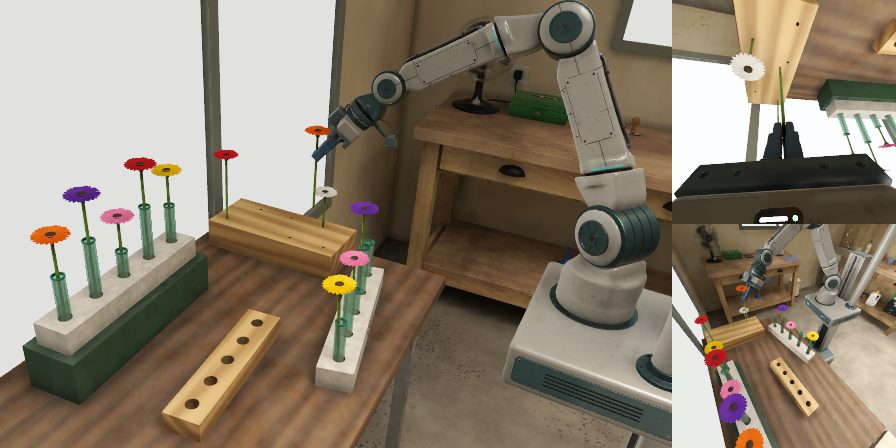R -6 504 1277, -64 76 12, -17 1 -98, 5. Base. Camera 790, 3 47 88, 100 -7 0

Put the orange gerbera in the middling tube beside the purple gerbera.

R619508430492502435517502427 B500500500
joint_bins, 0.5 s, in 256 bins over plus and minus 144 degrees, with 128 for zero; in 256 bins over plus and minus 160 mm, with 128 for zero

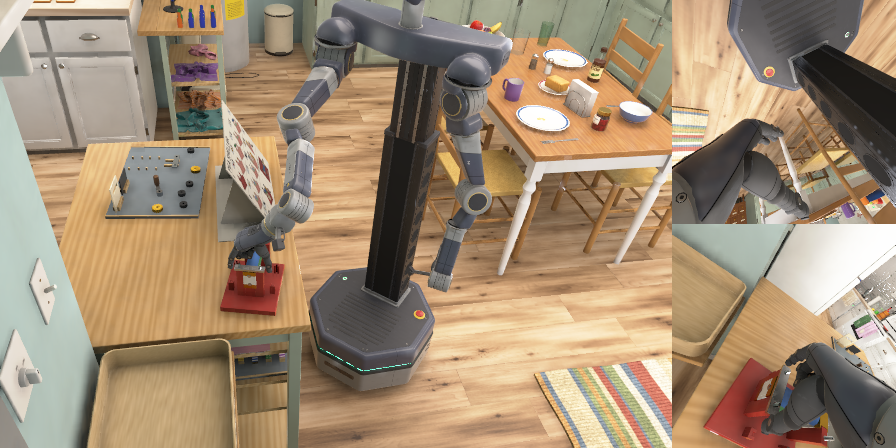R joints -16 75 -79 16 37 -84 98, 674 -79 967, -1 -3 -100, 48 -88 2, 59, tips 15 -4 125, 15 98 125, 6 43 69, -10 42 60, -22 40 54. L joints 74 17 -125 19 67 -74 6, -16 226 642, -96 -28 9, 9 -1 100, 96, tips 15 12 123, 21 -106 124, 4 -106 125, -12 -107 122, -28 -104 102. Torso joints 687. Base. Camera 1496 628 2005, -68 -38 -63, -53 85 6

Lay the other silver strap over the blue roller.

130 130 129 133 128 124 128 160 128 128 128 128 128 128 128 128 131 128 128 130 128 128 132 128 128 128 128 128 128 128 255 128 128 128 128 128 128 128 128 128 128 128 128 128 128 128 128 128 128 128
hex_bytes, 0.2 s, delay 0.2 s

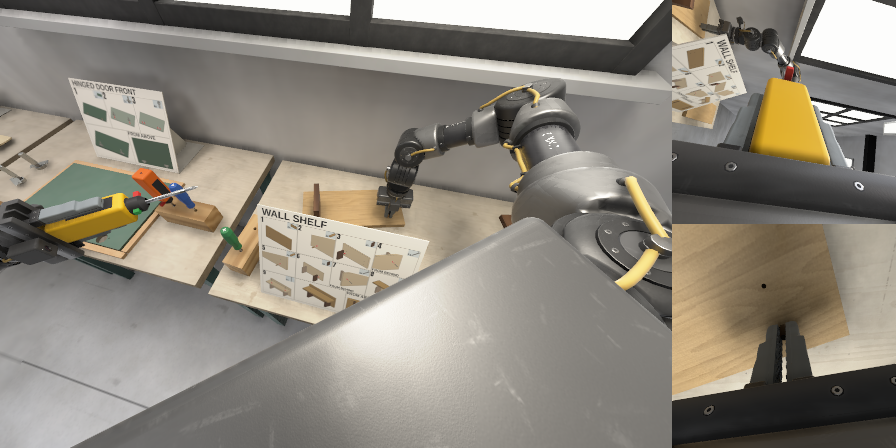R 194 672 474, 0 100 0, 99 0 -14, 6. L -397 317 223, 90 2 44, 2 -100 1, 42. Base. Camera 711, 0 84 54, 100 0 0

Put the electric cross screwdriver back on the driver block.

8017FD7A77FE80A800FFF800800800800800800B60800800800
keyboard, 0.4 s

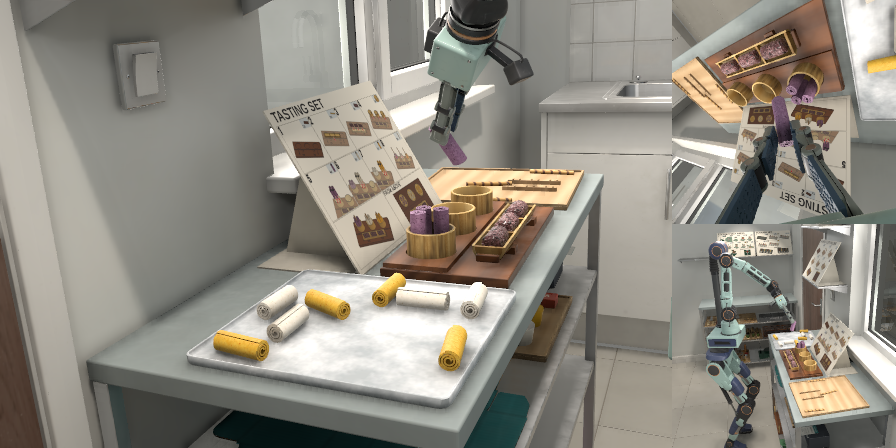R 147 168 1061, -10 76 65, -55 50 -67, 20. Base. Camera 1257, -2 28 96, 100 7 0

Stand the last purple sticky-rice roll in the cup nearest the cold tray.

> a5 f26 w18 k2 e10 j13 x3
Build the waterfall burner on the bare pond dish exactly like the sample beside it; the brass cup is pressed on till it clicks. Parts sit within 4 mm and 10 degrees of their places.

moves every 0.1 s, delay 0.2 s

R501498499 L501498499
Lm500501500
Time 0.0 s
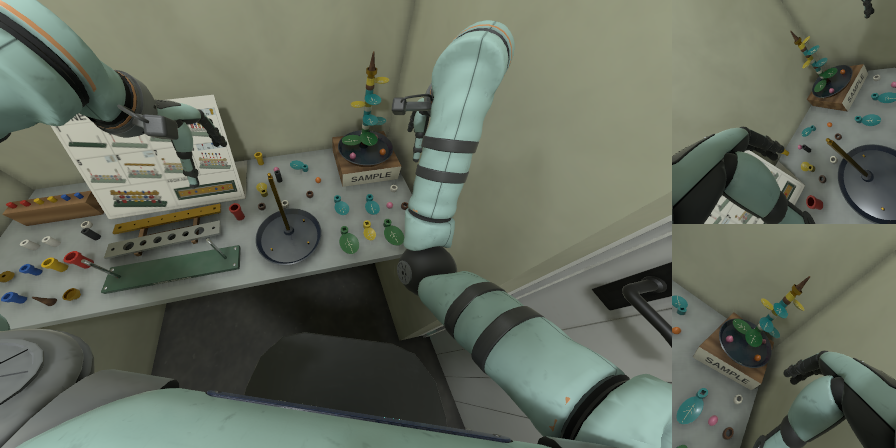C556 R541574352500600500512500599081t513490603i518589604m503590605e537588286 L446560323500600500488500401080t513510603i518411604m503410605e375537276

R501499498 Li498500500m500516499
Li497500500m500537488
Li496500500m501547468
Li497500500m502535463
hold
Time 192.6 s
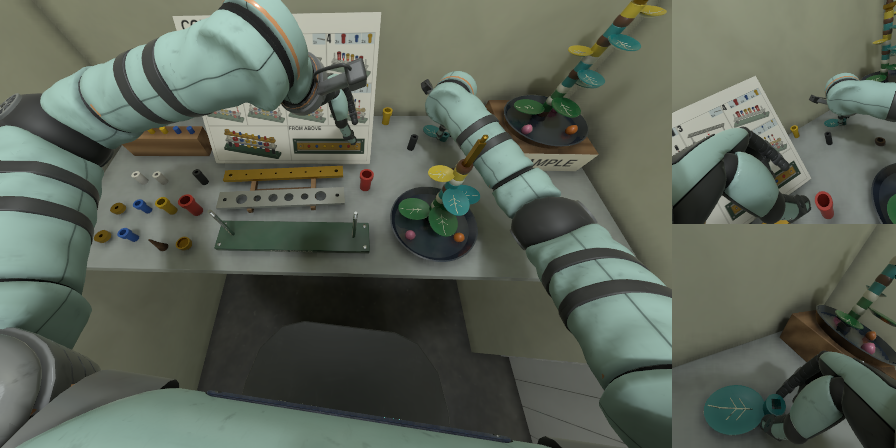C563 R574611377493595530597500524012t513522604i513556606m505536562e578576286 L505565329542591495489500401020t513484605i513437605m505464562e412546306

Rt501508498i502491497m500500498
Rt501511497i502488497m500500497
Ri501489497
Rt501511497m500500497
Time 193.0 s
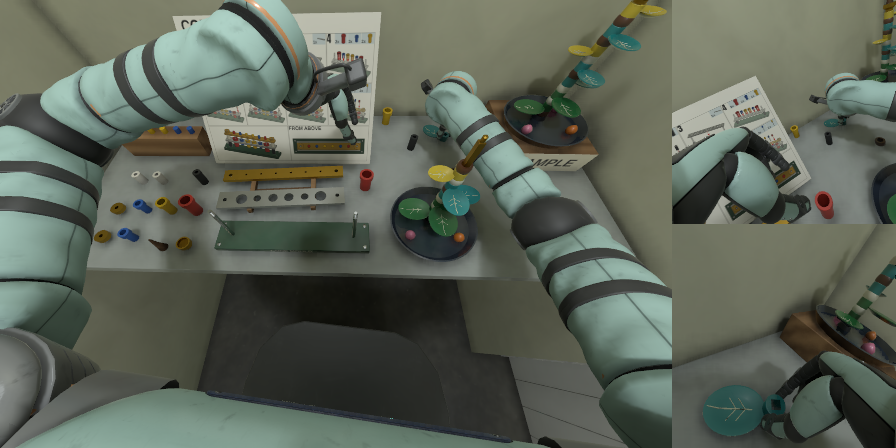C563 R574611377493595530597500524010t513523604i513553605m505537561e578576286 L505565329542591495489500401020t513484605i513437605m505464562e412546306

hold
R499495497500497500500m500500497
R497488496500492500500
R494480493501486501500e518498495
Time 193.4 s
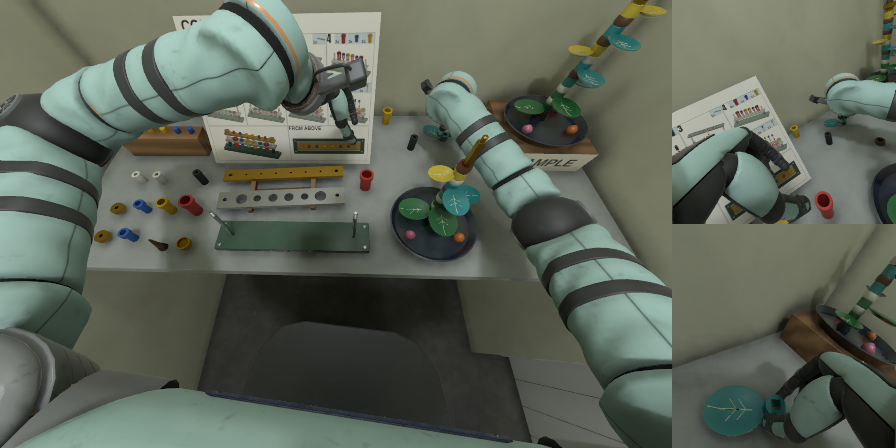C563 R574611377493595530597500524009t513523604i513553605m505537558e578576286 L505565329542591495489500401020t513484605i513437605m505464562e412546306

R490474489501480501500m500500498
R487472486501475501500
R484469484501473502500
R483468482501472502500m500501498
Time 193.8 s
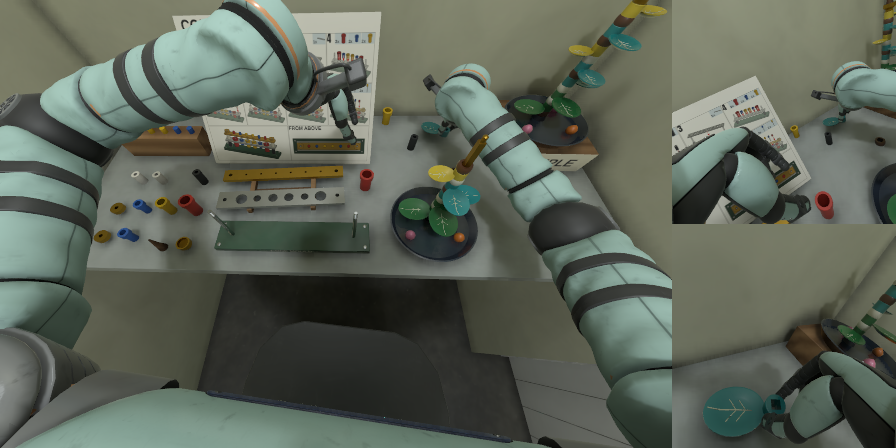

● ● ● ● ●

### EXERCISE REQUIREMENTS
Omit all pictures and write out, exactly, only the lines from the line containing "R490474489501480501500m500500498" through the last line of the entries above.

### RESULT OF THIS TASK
R490474489501480501500m500500498
R487472486501475501500
R484469484501473502500
R483468482501472502500m500501498
Time 193.8 s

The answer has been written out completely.